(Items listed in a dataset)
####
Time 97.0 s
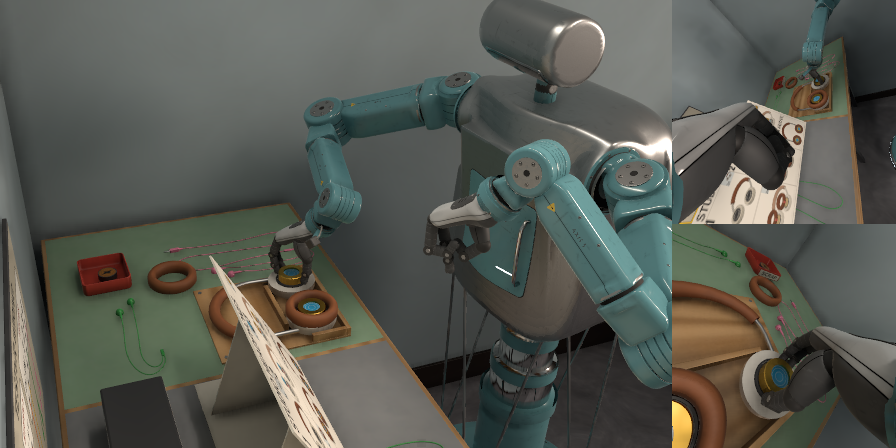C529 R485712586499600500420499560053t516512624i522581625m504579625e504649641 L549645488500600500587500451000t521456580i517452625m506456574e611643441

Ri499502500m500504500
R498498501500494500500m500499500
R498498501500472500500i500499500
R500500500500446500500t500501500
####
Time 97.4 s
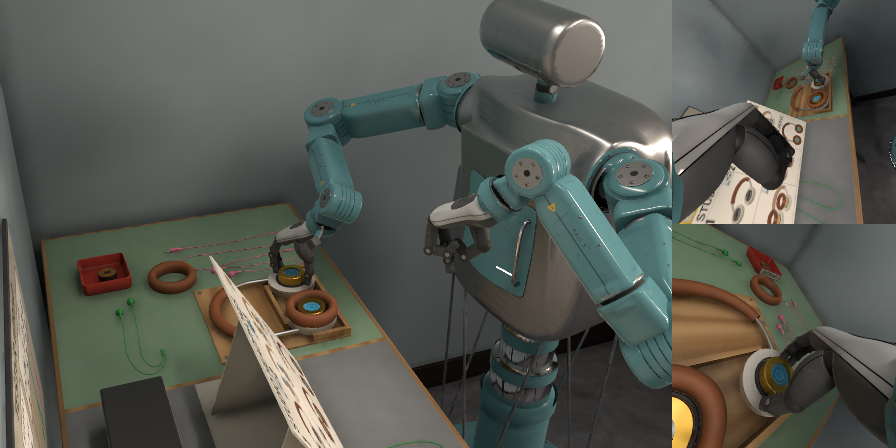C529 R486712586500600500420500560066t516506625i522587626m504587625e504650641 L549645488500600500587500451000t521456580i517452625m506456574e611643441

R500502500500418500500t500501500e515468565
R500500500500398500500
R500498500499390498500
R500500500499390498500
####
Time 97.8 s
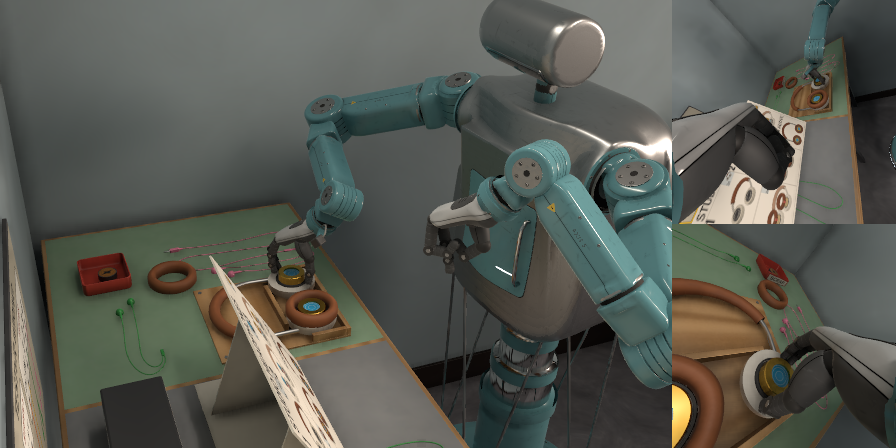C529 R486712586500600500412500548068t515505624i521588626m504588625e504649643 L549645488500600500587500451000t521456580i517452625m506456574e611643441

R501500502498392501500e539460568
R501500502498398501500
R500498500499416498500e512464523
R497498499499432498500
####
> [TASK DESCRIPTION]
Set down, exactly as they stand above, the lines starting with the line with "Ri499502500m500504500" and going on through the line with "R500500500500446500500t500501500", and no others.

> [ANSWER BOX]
Ri499502500m500504500
R498498501500494500500m500499500
R498498501500472500500i500499500
R500500500500446500500t500501500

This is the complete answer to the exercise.